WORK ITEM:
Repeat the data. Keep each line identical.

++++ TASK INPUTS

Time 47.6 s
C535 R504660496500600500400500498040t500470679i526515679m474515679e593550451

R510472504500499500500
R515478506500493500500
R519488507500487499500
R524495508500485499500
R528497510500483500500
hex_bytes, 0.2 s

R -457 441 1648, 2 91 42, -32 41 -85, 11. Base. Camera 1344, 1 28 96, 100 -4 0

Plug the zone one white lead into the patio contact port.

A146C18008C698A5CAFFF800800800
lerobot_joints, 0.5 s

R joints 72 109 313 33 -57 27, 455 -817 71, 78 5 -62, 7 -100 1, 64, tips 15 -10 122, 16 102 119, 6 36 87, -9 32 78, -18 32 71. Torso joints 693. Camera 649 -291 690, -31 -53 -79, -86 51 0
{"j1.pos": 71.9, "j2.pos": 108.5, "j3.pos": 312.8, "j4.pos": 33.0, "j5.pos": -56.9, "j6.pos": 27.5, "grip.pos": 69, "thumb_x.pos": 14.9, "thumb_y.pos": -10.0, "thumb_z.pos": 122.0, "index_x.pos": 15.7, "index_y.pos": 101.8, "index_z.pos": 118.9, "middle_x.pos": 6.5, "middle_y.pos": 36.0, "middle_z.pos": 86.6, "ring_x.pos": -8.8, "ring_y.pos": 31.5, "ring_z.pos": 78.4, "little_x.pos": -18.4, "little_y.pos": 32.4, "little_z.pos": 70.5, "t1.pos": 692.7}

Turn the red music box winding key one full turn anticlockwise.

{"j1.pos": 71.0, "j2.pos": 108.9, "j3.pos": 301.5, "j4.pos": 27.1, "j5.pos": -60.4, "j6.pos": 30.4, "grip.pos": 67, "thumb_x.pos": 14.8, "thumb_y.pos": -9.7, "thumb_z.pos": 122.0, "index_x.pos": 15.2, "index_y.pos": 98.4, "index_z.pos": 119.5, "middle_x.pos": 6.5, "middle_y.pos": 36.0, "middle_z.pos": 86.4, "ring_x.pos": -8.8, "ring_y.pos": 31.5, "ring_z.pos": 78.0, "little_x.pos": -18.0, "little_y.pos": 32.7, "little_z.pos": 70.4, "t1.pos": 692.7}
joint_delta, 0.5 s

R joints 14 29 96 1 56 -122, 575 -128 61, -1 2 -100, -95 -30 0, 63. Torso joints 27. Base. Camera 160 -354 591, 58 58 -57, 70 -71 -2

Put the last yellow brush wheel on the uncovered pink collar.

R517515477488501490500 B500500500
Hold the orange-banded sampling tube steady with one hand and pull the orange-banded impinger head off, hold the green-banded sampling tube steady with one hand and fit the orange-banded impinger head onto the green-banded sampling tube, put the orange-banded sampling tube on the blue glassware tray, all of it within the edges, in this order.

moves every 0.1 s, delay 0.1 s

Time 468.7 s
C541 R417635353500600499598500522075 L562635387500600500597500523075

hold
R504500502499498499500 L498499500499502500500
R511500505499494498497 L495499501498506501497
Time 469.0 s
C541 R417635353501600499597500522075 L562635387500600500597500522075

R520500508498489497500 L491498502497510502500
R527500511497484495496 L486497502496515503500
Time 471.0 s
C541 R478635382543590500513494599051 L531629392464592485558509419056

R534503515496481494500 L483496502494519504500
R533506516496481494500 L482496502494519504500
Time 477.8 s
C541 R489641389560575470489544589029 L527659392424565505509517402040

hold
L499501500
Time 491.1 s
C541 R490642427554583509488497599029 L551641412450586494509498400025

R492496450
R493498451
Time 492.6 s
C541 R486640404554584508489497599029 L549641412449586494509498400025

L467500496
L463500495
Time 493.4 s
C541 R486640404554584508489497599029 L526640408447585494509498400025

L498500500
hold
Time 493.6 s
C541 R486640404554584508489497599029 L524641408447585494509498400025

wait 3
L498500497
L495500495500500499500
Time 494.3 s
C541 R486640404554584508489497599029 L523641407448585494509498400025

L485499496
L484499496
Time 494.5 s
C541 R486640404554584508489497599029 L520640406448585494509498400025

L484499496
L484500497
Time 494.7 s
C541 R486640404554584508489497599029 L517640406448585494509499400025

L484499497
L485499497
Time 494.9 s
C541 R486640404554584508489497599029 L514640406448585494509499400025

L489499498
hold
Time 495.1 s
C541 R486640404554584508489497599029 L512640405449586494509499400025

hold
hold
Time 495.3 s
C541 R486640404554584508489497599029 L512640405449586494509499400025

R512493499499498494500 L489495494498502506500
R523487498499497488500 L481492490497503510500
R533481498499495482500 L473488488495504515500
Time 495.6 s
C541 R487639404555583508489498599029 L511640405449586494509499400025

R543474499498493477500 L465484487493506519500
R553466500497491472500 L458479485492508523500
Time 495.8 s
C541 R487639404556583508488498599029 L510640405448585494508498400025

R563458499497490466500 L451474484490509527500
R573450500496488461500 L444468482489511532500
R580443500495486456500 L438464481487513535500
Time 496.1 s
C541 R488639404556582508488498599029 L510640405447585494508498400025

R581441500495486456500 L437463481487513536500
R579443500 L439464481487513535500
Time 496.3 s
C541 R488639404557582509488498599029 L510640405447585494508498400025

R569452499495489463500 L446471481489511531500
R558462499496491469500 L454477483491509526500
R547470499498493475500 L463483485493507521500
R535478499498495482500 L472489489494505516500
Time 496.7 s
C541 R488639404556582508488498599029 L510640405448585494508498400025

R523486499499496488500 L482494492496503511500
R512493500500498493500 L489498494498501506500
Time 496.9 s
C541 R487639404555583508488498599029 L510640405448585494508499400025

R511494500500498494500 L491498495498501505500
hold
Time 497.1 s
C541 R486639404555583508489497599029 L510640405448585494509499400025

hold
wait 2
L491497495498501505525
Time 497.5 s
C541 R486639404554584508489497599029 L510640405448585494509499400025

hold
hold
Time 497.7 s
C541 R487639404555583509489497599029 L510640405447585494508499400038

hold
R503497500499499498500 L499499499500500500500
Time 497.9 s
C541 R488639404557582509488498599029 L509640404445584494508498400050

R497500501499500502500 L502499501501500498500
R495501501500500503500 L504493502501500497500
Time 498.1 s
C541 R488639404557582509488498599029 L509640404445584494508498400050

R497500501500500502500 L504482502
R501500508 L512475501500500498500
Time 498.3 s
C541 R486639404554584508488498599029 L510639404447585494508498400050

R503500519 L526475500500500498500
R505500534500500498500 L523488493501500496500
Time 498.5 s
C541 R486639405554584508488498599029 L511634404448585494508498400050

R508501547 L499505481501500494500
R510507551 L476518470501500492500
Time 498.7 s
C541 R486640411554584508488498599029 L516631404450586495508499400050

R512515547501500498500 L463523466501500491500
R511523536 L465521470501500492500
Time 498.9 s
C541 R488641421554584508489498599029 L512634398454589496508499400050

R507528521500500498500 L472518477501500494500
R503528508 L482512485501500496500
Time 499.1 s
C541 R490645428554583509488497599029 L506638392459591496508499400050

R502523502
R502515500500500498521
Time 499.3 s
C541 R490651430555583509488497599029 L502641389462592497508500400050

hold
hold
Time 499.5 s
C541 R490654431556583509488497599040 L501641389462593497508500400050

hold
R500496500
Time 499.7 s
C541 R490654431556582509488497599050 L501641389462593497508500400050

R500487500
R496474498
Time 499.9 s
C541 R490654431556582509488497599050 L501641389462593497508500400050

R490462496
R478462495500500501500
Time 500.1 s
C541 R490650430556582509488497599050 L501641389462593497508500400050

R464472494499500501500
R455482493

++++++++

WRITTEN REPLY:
Time 47.6 s
C535 R504660496500600500400500498040t500470679i526515679m474515679e593550451

R510472504500499500500
R515478506500493500500
R519488507500487499500
R524495508500485499500
R528497510500483500500
hex_bytes, 0.2 s

R -457 441 1648, 2 91 42, -32 41 -85, 11. Base. Camera 1344, 1 28 96, 100 -4 0

Plug the zone one white lead into the patio contact port.

A146C18008C698A5CAFFF800800800
lerobot_joints, 0.5 s

R joints 72 109 313 33 -57 27, 455 -817 71, 78 5 -62, 7 -100 1, 64, tips 15 -10 122, 16 102 119, 6 36 87, -9 32 78, -18 32 71. Torso joints 693. Camera 649 -291 690, -31 -53 -79, -86 51 0
{"j1.pos": 71.9, "j2.pos": 108.5, "j3.pos": 312.8, "j4.pos": 33.0, "j5.pos": -56.9, "j6.pos": 27.5, "grip.pos": 69, "thumb_x.pos": 14.9, "thumb_y.pos": -10.0, "thumb_z.pos": 122.0, "index_x.pos": 15.7, "index_y.pos": 101.8, "index_z.pos": 118.9, "middle_x.pos": 6.5, "middle_y.pos": 36.0, "middle_z.pos": 86.6, "ring_x.pos": -8.8, "ring_y.pos": 31.5, "ring_z.pos": 78.4, "little_x.pos": -18.4, "little_y.pos": 32.4, "little_z.pos": 70.5, "t1.pos": 692.7}

Turn the red music box winding key one full turn anticlockwise.

{"j1.pos": 71.0, "j2.pos": 108.9, "j3.pos": 301.5, "j4.pos": 27.1, "j5.pos": -60.4, "j6.pos": 30.4, "grip.pos": 67, "thumb_x.pos": 14.8, "thumb_y.pos": -9.7, "thumb_z.pos": 122.0, "index_x.pos": 15.2, "index_y.pos": 98.4, "index_z.pos": 119.5, "middle_x.pos": 6.5, "middle_y.pos": 36.0, "middle_z.pos": 86.4, "ring_x.pos": -8.8, "ring_y.pos": 31.5, "ring_z.pos": 78.0, "little_x.pos": -18.0, "little_y.pos": 32.7, "little_z.pos": 70.4, "t1.pos": 692.7}
joint_delta, 0.5 s

R joints 14 29 96 1 56 -122, 575 -128 61, -1 2 -100, -95 -30 0, 63. Torso joints 27. Base. Camera 160 -354 591, 58 58 -57, 70 -71 -2

Put the last yellow brush wheel on the uncovered pink collar.

R517515477488501490500 B500500500
Hold the orange-banded sampling tube steady with one hand and pull the orange-banded impinger head off, hold the green-banded sampling tube steady with one hand and fit the orange-banded impinger head onto the green-banded sampling tube, put the orange-banded sampling tube on the blue glassware tray, all of it within the edges, in this order.

moves every 0.1 s, delay 0.1 s

Time 468.7 s
C541 R417635353500600499598500522075 L562635387500600500597500523075

hold
R504500502499498499500 L498499500499502500500
R511500505499494498497 L495499501498506501497
Time 469.0 s
C541 R417635353501600499597500522075 L562635387500600500597500522075

R520500508498489497500 L491498502497510502500
R527500511497484495496 L486497502496515503500
Time 471.0 s
C541 R478635382543590500513494599051 L531629392464592485558509419056

R534503515496481494500 L483496502494519504500
R533506516496481494500 L482496502494519504500
Time 477.8 s
C541 R489641389560575470489544589029 L527659392424565505509517402040

hold
L499501500
Time 491.1 s
C541 R490642427554583509488497599029 L551641412450586494509498400025

R492496450
R493498451
Time 492.6 s
C541 R486640404554584508489497599029 L549641412449586494509498400025

L467500496
L463500495
Time 493.4 s
C541 R486640404554584508489497599029 L526640408447585494509498400025

L498500500
hold
Time 493.6 s
C541 R486640404554584508489497599029 L524641408447585494509498400025

wait 3
L498500497
L495500495500500499500
Time 494.3 s
C541 R486640404554584508489497599029 L523641407448585494509498400025

L485499496
L484499496
Time 494.5 s
C541 R486640404554584508489497599029 L520640406448585494509498400025

L484499496
L484500497
Time 494.7 s
C541 R486640404554584508489497599029 L517640406448585494509499400025

L484499497
L485499497
Time 494.9 s
C541 R486640404554584508489497599029 L514640406448585494509499400025

L489499498
hold
Time 495.1 s
C541 R486640404554584508489497599029 L512640405449586494509499400025

hold
hold
Time 495.3 s
C541 R486640404554584508489497599029 L512640405449586494509499400025

R512493499499498494500 L489495494498502506500
R523487498499497488500 L481492490497503510500
R533481498499495482500 L473488488495504515500
Time 495.6 s
C541 R487639404555583508489498599029 L511640405449586494509499400025

R543474499498493477500 L465484487493506519500
R553466500497491472500 L458479485492508523500
Time 495.8 s
C541 R487639404556583508488498599029 L510640405448585494508498400025

R563458499497490466500 L451474484490509527500
R573450500496488461500 L444468482489511532500
R580443500495486456500 L438464481487513535500
Time 496.1 s
C541 R488639404556582508488498599029 L510640405447585494508498400025

R581441500495486456500 L437463481487513536500
R579443500 L439464481487513535500
Time 496.3 s
C541 R488639404557582509488498599029 L510640405447585494508498400025

R569452499495489463500 L446471481489511531500
R558462499496491469500 L454477483491509526500
R547470499498493475500 L463483485493507521500
R535478499498495482500 L472489489494505516500
Time 496.7 s
C541 R488639404556582508488498599029 L510640405448585494508498400025

R523486499499496488500 L482494492496503511500
R512493500500498493500 L489498494498501506500
Time 496.9 s
C541 R487639404555583508488498599029 L510640405448585494508499400025

R511494500500498494500 L491498495498501505500
hold
Time 497.1 s
C541 R486639404555583508489497599029 L510640405448585494509499400025

hold
wait 2
L491497495498501505525
Time 497.5 s
C541 R486639404554584508489497599029 L510640405448585494509499400025

hold
hold
Time 497.7 s
C541 R487639404555583509489497599029 L510640405447585494508499400038

hold
R503497500499499498500 L499499499500500500500
Time 497.9 s
C541 R488639404557582509488498599029 L509640404445584494508498400050

R497500501499500502500 L502499501501500498500
R495501501500500503500 L504493502501500497500
Time 498.1 s
C541 R488639404557582509488498599029 L509640404445584494508498400050

R497500501500500502500 L504482502
R501500508 L512475501500500498500
Time 498.3 s
C541 R486639404554584508488498599029 L510639404447585494508498400050

R503500519 L526475500500500498500
R505500534500500498500 L523488493501500496500
Time 498.5 s
C541 R486639405554584508488498599029 L511634404448585494508498400050

R508501547 L499505481501500494500
R510507551 L476518470501500492500
Time 498.7 s
C541 R486640411554584508488498599029 L516631404450586495508499400050

R512515547501500498500 L463523466501500491500
R511523536 L465521470501500492500
Time 498.9 s
C541 R488641421554584508489498599029 L512634398454589496508499400050

R507528521500500498500 L472518477501500494500
R503528508 L482512485501500496500
Time 499.1 s
C541 R490645428554583509488497599029 L506638392459591496508499400050

R502523502
R502515500500500498521
Time 499.3 s
C541 R490651430555583509488497599029 L502641389462592497508500400050

hold
hold
Time 499.5 s
C541 R490654431556583509488497599040 L501641389462593497508500400050

hold
R500496500
Time 499.7 s
C541 R490654431556582509488497599050 L501641389462593497508500400050

R500487500
R496474498
Time 499.9 s
C541 R490654431556582509488497599050 L501641389462593497508500400050

R490462496
R478462495500500501500
Time 500.1 s
C541 R490650430556582509488497599050 L501641389462593497508500400050

R464472494499500501500
R455482493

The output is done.